There are only about a half dozen states in play in a “normal” election, currently that looks like Pennsylvania, Michigan, Wisconsin, Georgia, Arizona, Nevada, maybe Virginia, maybe Minnesota, maybe Iowa. By definition those are states where neither the Democrat nor the Republican has a commanding share of the vote and are therefore the for the places to look for where a third party candidate could get, say, 40% and leave the major parties splitting the remainder about equally, 30-30 give or take, and the third party wins the state’s electoral votes.
It is just very, very hard to come up with a plausible scenario where that happens in any of them.
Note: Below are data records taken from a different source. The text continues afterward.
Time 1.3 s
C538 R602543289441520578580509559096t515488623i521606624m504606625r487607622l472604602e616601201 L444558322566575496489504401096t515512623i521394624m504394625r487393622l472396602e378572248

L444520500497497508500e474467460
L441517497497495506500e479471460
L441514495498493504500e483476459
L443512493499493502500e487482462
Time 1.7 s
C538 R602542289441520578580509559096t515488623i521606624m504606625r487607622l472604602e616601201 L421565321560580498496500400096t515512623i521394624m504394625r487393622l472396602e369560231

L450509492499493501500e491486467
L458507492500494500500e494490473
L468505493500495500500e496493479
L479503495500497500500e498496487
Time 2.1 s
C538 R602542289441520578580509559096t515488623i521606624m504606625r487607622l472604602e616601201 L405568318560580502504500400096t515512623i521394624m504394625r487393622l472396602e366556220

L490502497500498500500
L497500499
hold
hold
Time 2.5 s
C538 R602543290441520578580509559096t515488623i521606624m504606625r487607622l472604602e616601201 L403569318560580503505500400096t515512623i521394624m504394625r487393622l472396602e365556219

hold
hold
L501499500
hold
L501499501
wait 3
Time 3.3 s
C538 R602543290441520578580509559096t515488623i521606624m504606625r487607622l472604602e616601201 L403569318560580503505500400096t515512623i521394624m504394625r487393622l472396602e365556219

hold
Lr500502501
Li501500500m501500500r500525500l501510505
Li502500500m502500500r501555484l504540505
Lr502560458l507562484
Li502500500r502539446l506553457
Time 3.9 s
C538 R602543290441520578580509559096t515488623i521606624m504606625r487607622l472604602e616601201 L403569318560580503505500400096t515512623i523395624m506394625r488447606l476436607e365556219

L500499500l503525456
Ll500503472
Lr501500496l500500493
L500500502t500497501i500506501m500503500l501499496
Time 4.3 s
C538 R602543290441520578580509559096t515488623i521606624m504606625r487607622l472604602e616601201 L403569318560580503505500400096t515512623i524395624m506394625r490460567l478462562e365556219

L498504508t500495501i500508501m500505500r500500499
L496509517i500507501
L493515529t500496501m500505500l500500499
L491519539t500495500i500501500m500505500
It has never happened, but a more plausible scenario would be a 269-269 split in the initial electoral vote, followed by frantic efforts by both sides to preserve their electors and peel off the other side’s. That would entail a level of corruption far beyond even the 1800 and 1824 post-elections.

Paul Rodolf
Paul Rodolf
1 month ago

Trump happened because residents of the fly-over states became understandably disenfranchised. Citizens United is what caused it and until we get the unregulated money out of politics it doesn’t matter who holds the top job. I have traveled the planet and the upward migration of wealth used to be the hallmark of developing and/or authoritarian states, now it’s defining the United States.

Sensible Citizen
Sensible Citizen
1 month ago

If Biden wins, and the vote count takes a sudden turn in the wee hours of the morning, with reports of massive fraud and corruption, as happened in 2020, the American far right may begin to make “lists,” which is the beginning of some very bad things happening. I wouldn’t want to be on the list of a right-wing group in Idaho.

Christopher Barclay
Christopher Barclay
1 month ago

No mention of the CIA’s propensity to assassinate candidates they don’t like.

Helen Hughes
Helen Hughes
1 month ago

I very much doubt that any of those “long shot” candidates that won were not prepped to win by “the system”, with the possible exception of Trump.
And RFK is after all a Kennedy – not really a random outsider.

mike otter
mike otter
1 month ago

FFS- its called Hobson’s choice for a reason! Postbellum there is no longer an alternative to keynesianism w/o universal healthcare. This is what USA is, and if we do succeed in changing it for the better (or worse) it will no longer be USA as we know it. But we can still sing God Bless America (thx Herr Berlin) because its us, the people, that make the nation what it is. Draft dodger Trump and “3 strikes IF YOU’RE BLACK Biden need not apply.